Detenuto impugna un estintore, un agente spara e lo ferisce ad una gamba: panico al Pronto Soccorso

PRATO Momenti di forte tensione nel pomeriggio al Pronto Soccorso dell’ospedale Santo Stefano di Prato. Un detenuto accompagnato dalla Polizia Penitenziaria avrebbe impugnato un estintore e lo avrebbe azionato, provocando una situazione di grande allarme all’interno dell’area di emergenza.

A quel punto, secondo una prima ricostruzione dei fatti, un agente della Polizia Penitenziaria avrebbe esploso un colpo di arma da fuoco con l’obiettivo di fermare il detenuto. Il proiettile lo avrebbe raggiunto a una gamba, ferendolo.

La dinamica esatta dell’episodio è ancora al vaglio degli organi competenti e sono in corso tutti gli accertamenti necessari per ricostruire con precisione quanto accaduto.

Il colpo di pistola nell’area del Pronto Soccorso

L’episodio si è verificato nell’area compresa tra la camera calda e la sala di decontaminazione del Pronto Soccorso. Si tratta dunque di una zona particolarmente delicata dell’ospedale, destinata alla gestione dei pazienti in arrivo in emergenza.

La situazione avrebbe creato momenti di forte apprensione, ma, secondo quanto comunicato dall’Asl Toscana centro, nessun’altra persona risulta coinvolta nell’accaduto.

Il detenuto è rimasto ferito a una gamba dopo il colpo esploso dall’agente. Restano da chiarire tutti gli elementi della vicenda, a partire dalle circostanze che hanno portato il detenuto a impugnare l’estintore e ad azionarlo e dalle condizioni nelle quali l’agente ha deciso di utilizzare l’arma da fuoco.

Pronto Soccorso temporaneamente interrotto

Dopo l’accaduto sono state avviate le operazioni di pulizia e ripristino degli ambienti interessati.

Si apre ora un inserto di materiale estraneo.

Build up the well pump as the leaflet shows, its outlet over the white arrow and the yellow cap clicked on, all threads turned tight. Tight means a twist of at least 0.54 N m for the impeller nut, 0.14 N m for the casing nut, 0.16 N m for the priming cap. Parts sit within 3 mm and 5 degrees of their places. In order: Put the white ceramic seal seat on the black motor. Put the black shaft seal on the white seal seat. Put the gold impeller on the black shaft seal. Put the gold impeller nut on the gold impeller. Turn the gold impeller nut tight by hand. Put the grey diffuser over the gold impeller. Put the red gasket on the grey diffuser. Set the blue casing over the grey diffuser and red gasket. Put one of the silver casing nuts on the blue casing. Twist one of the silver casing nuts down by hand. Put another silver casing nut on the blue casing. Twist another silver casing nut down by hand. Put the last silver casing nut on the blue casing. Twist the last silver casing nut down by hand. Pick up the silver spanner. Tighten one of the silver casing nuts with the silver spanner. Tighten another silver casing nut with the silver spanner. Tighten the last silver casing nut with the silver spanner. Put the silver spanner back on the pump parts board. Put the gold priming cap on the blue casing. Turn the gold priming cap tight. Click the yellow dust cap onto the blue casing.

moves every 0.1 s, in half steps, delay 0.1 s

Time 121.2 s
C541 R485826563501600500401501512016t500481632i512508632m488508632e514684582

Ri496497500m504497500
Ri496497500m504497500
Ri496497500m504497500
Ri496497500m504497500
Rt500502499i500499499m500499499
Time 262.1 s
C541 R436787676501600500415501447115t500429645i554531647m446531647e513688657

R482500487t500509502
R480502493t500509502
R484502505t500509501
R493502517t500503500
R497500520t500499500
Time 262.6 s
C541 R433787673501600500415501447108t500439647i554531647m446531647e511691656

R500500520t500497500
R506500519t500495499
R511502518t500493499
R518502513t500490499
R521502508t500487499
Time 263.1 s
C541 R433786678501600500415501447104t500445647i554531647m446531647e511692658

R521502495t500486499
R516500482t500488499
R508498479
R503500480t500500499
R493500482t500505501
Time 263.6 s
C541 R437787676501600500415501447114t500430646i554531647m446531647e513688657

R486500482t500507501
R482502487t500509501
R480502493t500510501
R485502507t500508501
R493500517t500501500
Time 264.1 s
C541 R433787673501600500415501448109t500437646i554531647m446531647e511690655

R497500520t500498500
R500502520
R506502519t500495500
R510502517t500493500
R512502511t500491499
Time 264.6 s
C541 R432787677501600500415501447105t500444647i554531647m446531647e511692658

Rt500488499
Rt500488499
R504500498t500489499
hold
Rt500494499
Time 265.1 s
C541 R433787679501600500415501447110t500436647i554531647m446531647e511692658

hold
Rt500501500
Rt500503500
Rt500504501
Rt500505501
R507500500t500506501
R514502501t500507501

Nel frattempo, per garantire la sicurezza e consentire di effettuare tutti gli interventi necessari, le ambulanze vengono indirizzate verso i Pronto Soccorso degli ospedali di Pistoia e Firenze.

Una misura temporanea legata alla necessità di ripristinare pienamente gli spazi coinvolti nell’episodio.

L’Asl precisa inoltre che i pazienti che si trovavano già all’interno del Pronto Soccorso sono in sicurezza.

Il ringraziamento dell’Asl al personale sanitario

La Direzione aziendale dell’Asl Toscana centro ha espresso la propria vicinanza al personale medico e sanitario del Santo Stefano e, allo stesso tempo, il proprio profondo rammarico per i disagi provocati agli utenti.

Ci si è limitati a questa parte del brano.